RogerDearnaley comments on Corrigibility Scales To Value Alignment

RogerDearnaley 15 Jan 2026 0:43 UTC
2 points
1
Does corrigibility make it harder to get such an international agreement, compared to alternative strategies? I can imagine an effect: the corrigible AI would serve the goals of just one principal, making it less trustworthy than, say, a constitutional AI. That effect seems hard to analyze. I expect that an AI will be able to mitigate that risk by a combination of being persuasive and being able to show that there are large risks to an arms race.
It’s easy to get a corrigible ASI not to use its persuasiveness on you: you tell it not to do that.
I think you need to think harder about that “hard to analyze” bit — it’s the fatal flaw (as in x-risk) of the corrigibility based approach. You don’t get behavior any wiser or more moral than the principal. And 2–4% of principals are sociopaths (the figures for tech titans and heads of authoritarian states may well be higher).
- Czynski 20 Feb 2026 17:45 UTC
  1 point
  0
  Parent
  That’s explicitly not a factor in the X-risk analysis for corrigibility; it’s not intended for general use by many principals.
  - RogerDearnaley 20 Feb 2026 18:16 UTC
    1 point
    0
    Parent
    If ASI of this type is used by a single unwise principal, then the obvious risk is dictatorship. If different instances of it are used by a small number of unwise principals, then the obvious risks are concentration of power and superintelligence-enabled conflict. If it’s use by a single cautious, wise and saintly principal, and if power doesn’t corrupt, then we’re probably fine.
    
    Which current head of state or foundation lab CEO are you envisaging?
    - Czynski 23 Feb 2026 18:29 UTC
      1 point
      0
      Parent
      That’s, again, outside the X-risk model here.
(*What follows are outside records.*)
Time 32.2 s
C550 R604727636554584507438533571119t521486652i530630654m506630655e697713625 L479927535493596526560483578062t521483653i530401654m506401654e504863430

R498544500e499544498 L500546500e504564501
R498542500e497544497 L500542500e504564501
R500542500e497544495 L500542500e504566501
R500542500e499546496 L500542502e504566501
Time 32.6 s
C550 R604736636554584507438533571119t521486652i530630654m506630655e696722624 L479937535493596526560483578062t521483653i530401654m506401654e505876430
This is something that could succeed if entrusted to a trustworthy principal, unlike other methods where that would not be sufficient and there doesn’t seem to be a replacement of similar or lower difficulty that would be sufficient either. This is a method that, if it’s correct, reduces to a very difficult but ordinary human challenge.
      
      But if I’m forced to give a name, Amanda Askell.
      - RogerDearnaley 23 Feb 2026 19:53 UTC
        2 points
        0
        Parent
        Fair enough. But it’s very visible that Claude’s constitution treats corrigibility alignment and ethical alignment as both dangerous, and tries to compromise between them. In The Adolescence of Technology, Dario Amodei makes it very explicit why that is: he sees each as having is own risks and failure modes. And for corrigibility, those are misuse and consolidation of power. Which is pretty much the argument I was making, except that he doesn’t cover the warfare-between-AI-enhanced-principals aspect.